Once it's drawn, resist the urge to fix every low score at once. That's the fast route to doing nothing. Instead, read it like this:

  1. 1Notice the overall shape. Is it roughly round, or badly out of balance? Neither is good or bad, it's just your starting point.
  2. 2Find the gap that bothers you most. Not necessarily the lowest score, but the one with the most feeling attached to it. That's where your energy is.
  3. 3Pick one area to nudge up by a single point. Ask what a six instead of a five would look like in practice, and what one small thing would start moving it.
  4. 4Come back to it in a few weeks and score it again. Watching the shape change over time is far more motivating than one perfect snapshot.

The interactive worksheet below draws your wheel as you score it, and saves your result so you can compare it next time.

Open the Wheel of Life Worksheet

When to use it

The wheel is most useful at the turning points: the start of a year, after a big change, or any time you feel stuck and can't name why. It's a thinking tool, not a verdict on your life, and a low-scoring area is an invitation, not a judgement.

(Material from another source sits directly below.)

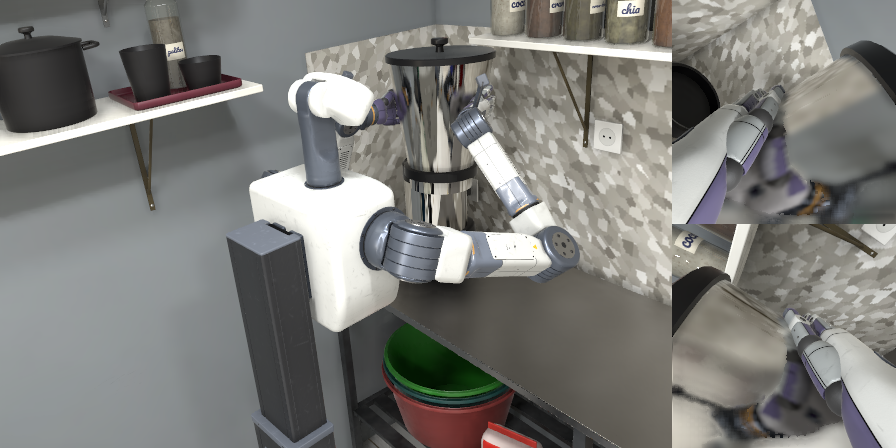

If several areas are very low and have stayed that way, and life feels consistently heavy rather than just unbalanced, that's worth taking seriously and a good reason to reach out for real support, not just a worksheet.

How we put this together

This guide is written in plain language from established, evidence-based ideas, not personal opinion. It's an educational self-reflection resource, not therapy or medical advice, see our editorial standards.

If you want to go deeper

  • The wheel of life is a long-standing coaching and personal-development exercise, widely taught in life coaching and self-help. It has no single agreed origin.

Questions people ask

What is the wheel of life?
The wheel of life is a coaching tool that splits your life into around eight areas, such as health, money, work and relationships, and asks you to rate your satisfaction in each from one to ten. Plotted as a wheel, the scores show at a glance where your life feels full and where it feels thin.
What are the eight areas of the wheel of life?
There's no single fixed list, but common areas are health, money or finances, career or work, relationships, family, personal growth, fun and recreation, and physical environment. You can rename or swap areas so the wheel reflects what matters in your life.
How often should you do a wheel of life?
Once every few months works well for most people, plus any time you hit a turning point such as a new year, a big change, or a stuck patch. Doing it repeatedly and comparing the shapes is more useful than one perfect assessment.
How do you fill in a wheel of life?
Rate your satisfaction in each area from one to ten, going with your first instinct rather than overthinking, then mark each score along its segment and join them up. Rate how you genuinely feel, not how it looks from outside. The interactive worksheet draws the wheel for you as you score, and saves it so you can compare next time.
What questions do you ask in a wheel of life exercise?
After scoring, the useful questions are reflective: which area, if it improved, would lift everything else? What would a single point higher actually look like here? What one small thing could start moving it this week? The point is to choose one area to nudge, not to fix everything at once.